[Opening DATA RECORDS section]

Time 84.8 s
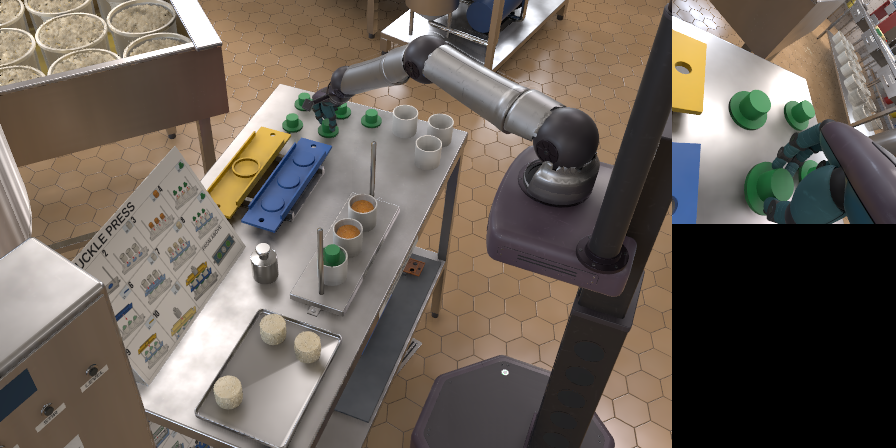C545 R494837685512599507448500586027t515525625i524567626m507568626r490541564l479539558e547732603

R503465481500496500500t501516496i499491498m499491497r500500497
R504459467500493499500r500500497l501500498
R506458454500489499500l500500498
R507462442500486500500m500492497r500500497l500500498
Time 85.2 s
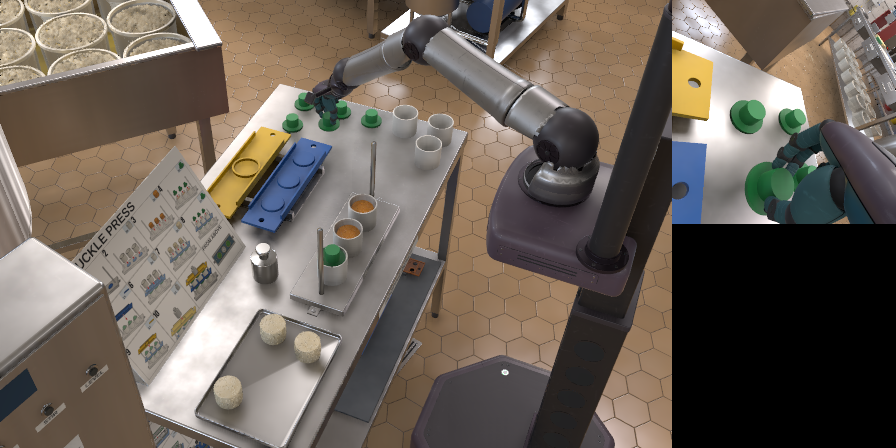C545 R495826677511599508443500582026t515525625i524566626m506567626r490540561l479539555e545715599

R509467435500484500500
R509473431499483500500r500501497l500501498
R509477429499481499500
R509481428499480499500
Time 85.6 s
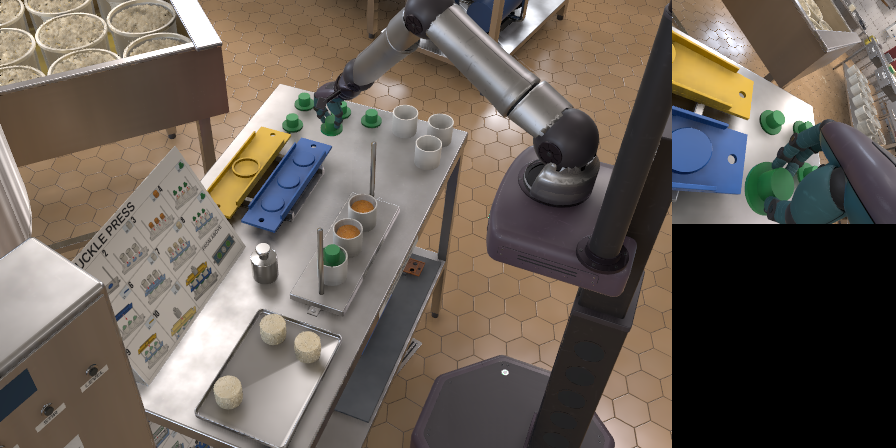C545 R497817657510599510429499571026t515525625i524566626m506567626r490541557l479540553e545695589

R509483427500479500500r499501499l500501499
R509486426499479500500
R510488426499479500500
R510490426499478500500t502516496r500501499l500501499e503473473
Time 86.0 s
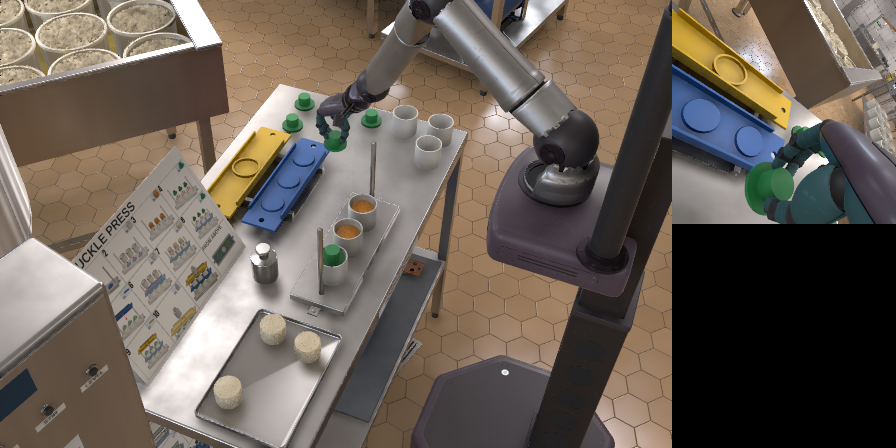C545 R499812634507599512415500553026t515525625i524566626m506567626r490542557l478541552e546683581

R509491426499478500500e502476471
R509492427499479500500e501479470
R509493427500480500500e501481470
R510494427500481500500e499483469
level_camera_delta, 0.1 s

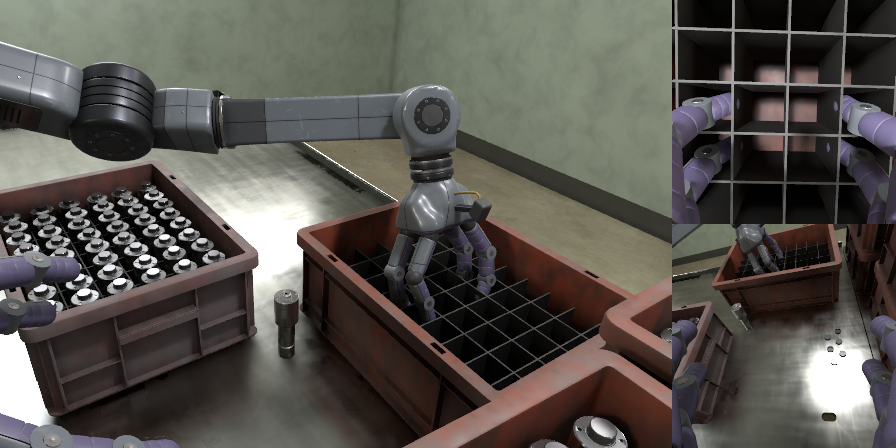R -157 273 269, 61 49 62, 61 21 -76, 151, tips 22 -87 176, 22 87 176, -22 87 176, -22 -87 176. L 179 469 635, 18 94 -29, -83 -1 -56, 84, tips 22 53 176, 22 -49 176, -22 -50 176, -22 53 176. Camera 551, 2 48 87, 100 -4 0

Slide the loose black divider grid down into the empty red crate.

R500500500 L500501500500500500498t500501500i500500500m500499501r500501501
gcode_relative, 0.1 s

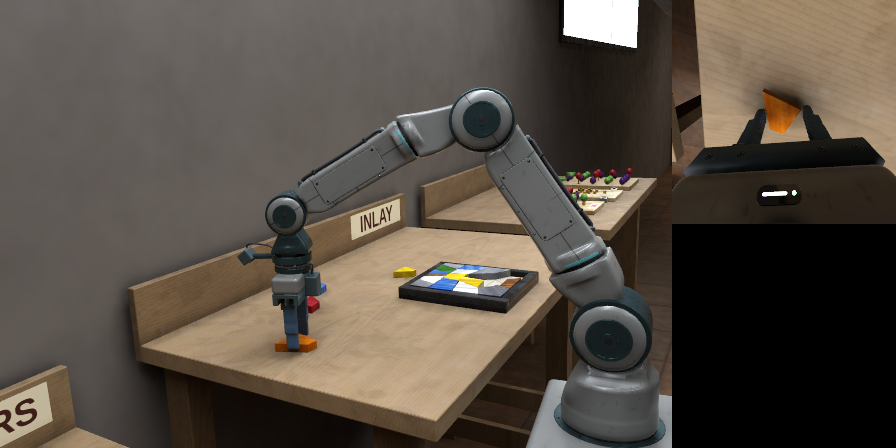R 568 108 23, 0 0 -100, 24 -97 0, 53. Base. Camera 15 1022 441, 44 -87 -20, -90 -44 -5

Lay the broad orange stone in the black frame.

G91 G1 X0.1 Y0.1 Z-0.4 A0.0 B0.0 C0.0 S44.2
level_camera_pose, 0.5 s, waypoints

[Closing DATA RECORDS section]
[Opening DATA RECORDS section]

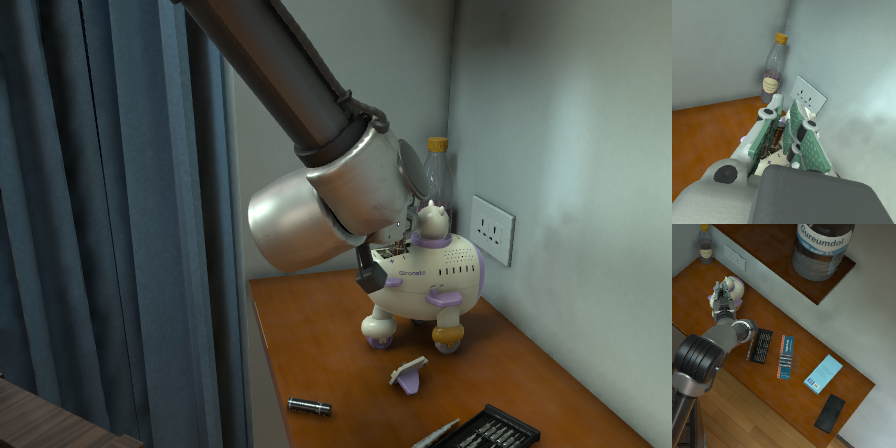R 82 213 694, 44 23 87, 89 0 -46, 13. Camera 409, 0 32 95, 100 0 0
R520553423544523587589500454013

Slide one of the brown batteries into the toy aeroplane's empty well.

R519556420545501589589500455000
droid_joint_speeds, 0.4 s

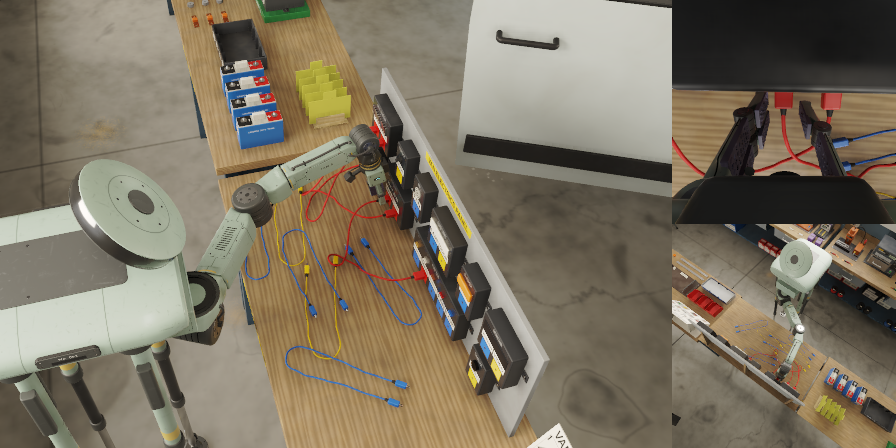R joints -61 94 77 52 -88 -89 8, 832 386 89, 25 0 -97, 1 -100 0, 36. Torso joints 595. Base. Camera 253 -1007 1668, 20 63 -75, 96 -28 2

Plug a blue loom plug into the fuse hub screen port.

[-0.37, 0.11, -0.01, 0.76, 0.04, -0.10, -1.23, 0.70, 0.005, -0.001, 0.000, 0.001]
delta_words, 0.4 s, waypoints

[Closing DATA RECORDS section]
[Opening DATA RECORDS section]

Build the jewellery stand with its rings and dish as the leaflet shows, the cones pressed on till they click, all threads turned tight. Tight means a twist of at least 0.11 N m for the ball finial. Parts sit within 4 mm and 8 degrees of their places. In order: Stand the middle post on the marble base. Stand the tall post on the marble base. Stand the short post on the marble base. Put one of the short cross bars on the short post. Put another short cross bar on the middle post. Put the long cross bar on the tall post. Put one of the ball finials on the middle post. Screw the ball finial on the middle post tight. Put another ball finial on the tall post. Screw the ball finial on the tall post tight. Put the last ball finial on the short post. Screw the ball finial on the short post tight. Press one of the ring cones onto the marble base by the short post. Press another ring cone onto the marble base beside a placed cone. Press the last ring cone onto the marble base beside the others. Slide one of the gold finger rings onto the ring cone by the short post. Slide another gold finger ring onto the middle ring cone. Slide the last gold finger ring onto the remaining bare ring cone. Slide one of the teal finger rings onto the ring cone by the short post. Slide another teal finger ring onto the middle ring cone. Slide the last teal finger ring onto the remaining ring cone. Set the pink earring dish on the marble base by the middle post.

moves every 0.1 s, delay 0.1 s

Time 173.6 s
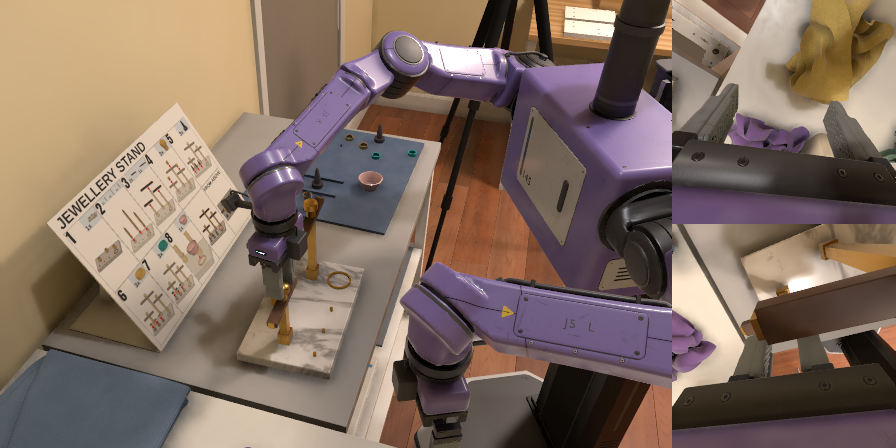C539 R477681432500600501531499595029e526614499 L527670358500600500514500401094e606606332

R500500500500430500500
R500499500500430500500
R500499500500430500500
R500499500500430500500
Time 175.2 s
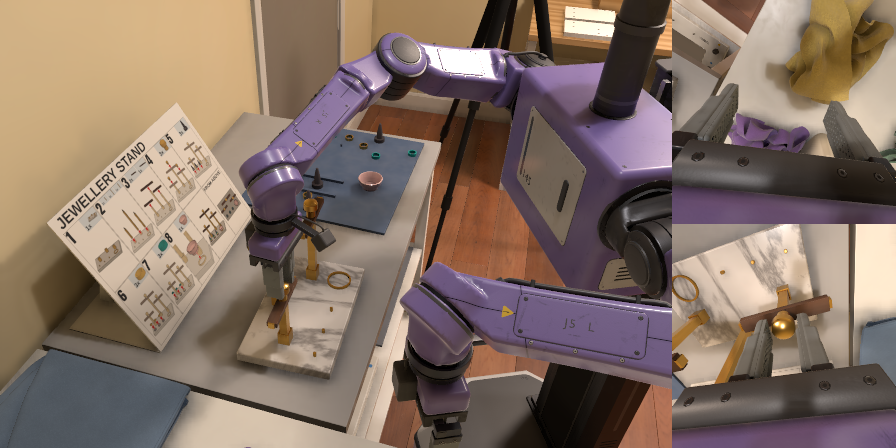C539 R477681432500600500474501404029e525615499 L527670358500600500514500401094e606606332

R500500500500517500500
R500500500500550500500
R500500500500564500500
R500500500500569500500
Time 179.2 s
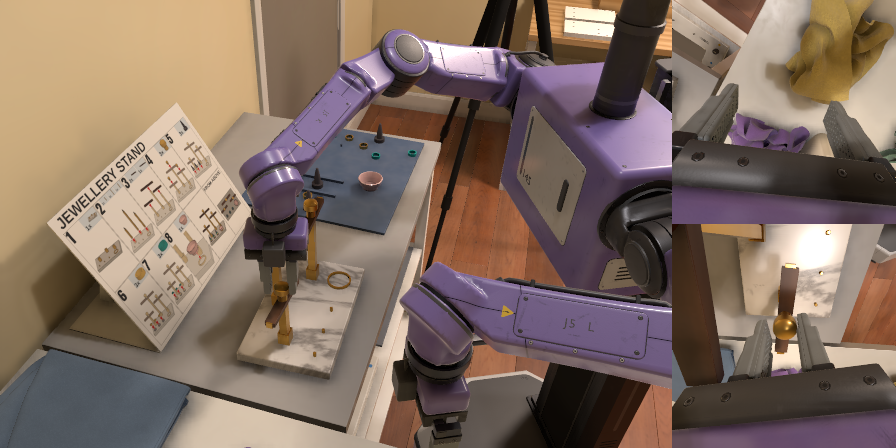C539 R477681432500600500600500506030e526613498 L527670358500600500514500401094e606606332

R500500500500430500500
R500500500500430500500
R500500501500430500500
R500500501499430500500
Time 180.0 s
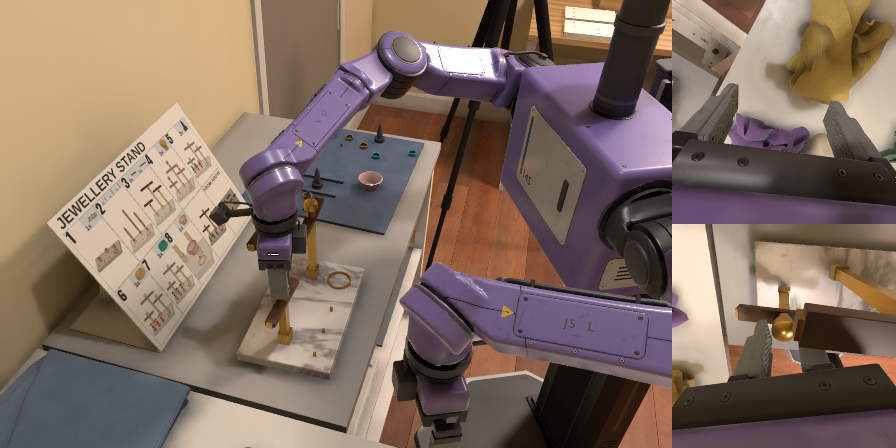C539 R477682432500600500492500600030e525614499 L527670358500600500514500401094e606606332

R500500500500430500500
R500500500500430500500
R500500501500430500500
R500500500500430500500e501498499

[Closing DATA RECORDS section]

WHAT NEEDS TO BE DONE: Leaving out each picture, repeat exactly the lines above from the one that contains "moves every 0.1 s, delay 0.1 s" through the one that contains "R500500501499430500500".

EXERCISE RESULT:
moves every 0.1 s, delay 0.1 s

Time 173.6 s
C539 R477681432500600501531499595029e526614499 L527670358500600500514500401094e606606332

R500500500500430500500
R500499500500430500500
R500499500500430500500
R500499500500430500500
Time 175.2 s
C539 R477681432500600500474501404029e525615499 L527670358500600500514500401094e606606332

R500500500500517500500
R500500500500550500500
R500500500500564500500
R500500500500569500500
Time 179.2 s
C539 R477681432500600500600500506030e526613498 L527670358500600500514500401094e606606332

R500500500500430500500
R500500500500430500500
R500500501500430500500
R500500501499430500500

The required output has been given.